Когда солнце почти поднялось к полудню и гонг на Часовой башне вот-вот должен был прозвучать двенадцать раз, Вийон и Флеб собрали свои корзины и отправились на рынок.
– Друг, подмени меня и сегодня, – еще по пути попросил Флеб. – Нужно отвести Лорену к сочетателю, вчера так и не удалось это сделать. А завтра похороны: неподходящий день для свадьбы.
Вийон едва не обругал Флеба последними словами, но сдержал чувства и лишь одними губами прошептал несколько неблагозвучных слов. Флеб постоянно находил поводы увильнуть от работы, и всегда, когда он отлучался с рынка, случалась какая-нибудь неприятность. Но делать нечего, причина у Флеба на сей раз и вправду была веская, и отказывать Вийон не стал.
Рынок находился выше Нижнего города и дорога постоянно шла вверх; от подъема и палящего солнца посредине пути Вийону сделалось дурно. Раньше он так никогда не уставал, но еще неделю назад он был моложе на десять лет. Вийон махнул Флебу – иди, мол, дальше сам – и присел передохнуть недалеко от колодца, охраняемого бабушкой Энни; хотя у него денег почти что и не было, он все же не удержался от того, чтобы отдать сабталь, или четвертинку – самую мелкую медную монету, получаемую путем разрубания обычного таля на четыре части – в обмен на плошку с восхитительной, чистой и холодной водой.
– Что-то ты нехорошо выглядишь, – прошамкала старуха. – Солнце что ли голову припекло? Садись вот сюда, Вийон, в тенечек, и отдохни немного. Дай мне руку, посмотрю, что и как…

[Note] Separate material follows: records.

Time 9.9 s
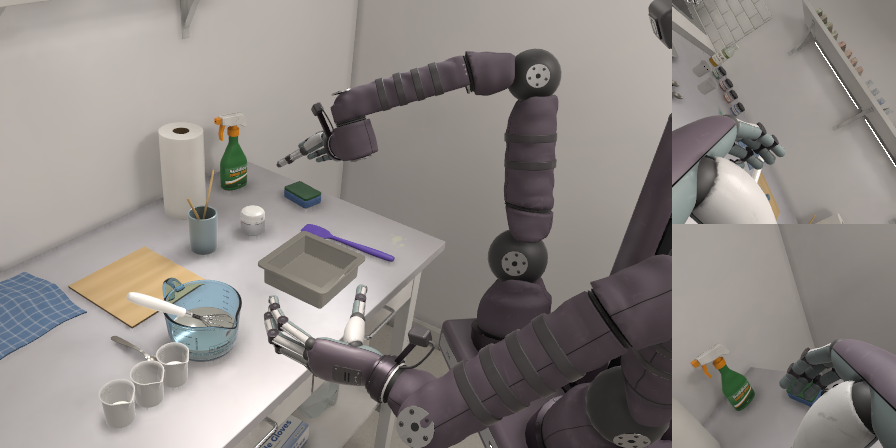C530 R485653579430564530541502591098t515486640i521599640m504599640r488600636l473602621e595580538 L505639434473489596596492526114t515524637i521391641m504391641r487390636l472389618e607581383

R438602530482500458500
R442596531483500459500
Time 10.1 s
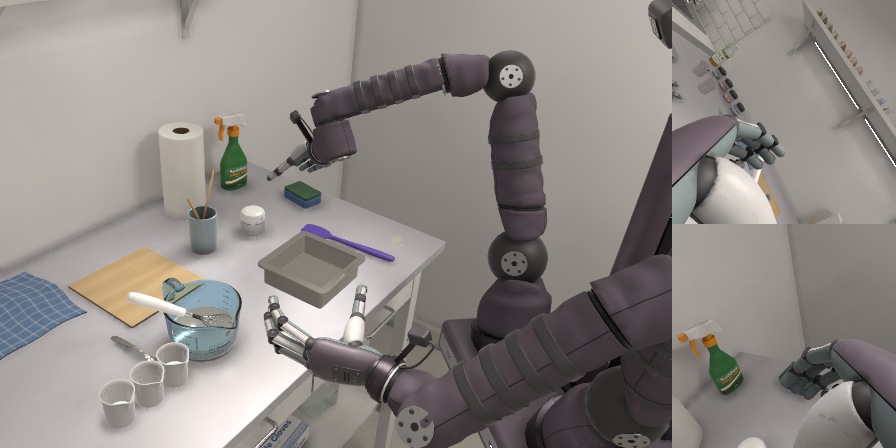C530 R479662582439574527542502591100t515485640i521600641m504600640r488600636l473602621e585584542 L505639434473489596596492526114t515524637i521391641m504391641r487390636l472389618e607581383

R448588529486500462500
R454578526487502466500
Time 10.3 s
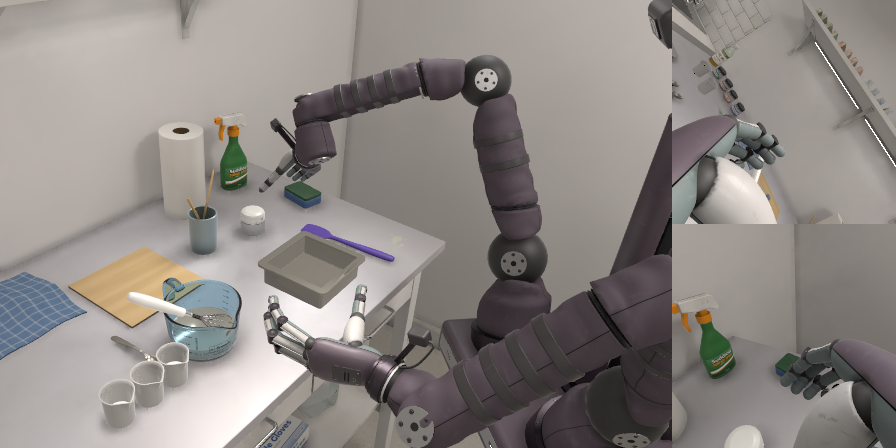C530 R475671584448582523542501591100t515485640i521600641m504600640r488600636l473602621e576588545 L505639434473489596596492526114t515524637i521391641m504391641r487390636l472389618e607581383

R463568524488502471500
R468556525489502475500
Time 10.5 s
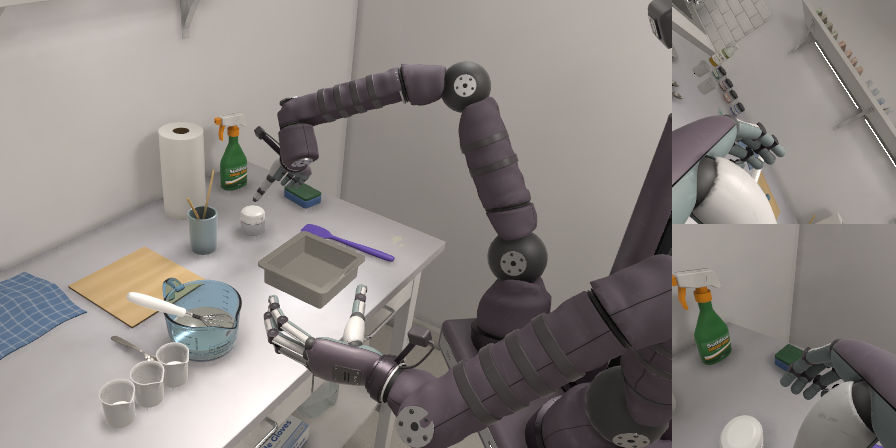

– Благодарю, матушка. – Вийон уселся рядом и протянул правую руку ладонью вверх. Гадала Энни всегда бесплатно, поскольку, бери она за предсказания плату, то неизбежно привлекла бы к себе внимание наблюдательной службы Дангилатских хиромантов, а затем и стражи, и была бы посажена в яму как минимум на год (что для пожилой женщины равнялось бы смертельному приговору), ибо предсказали, не прошедшие квалификационный экзамен, не имели права оказывать населению какие-либо платные услуги.
Вийон закрыл глаза и постарался расслабиться. Он просто немного посидит в тени и все пройдет… Энни щурилась и водила пальцем с корявым и грязным ногтем по его ладони.
– Здесь сказано, что чем дольше от себя бежишь, тем дальше убегаешь, – сообщила старая женщина через какое-то время.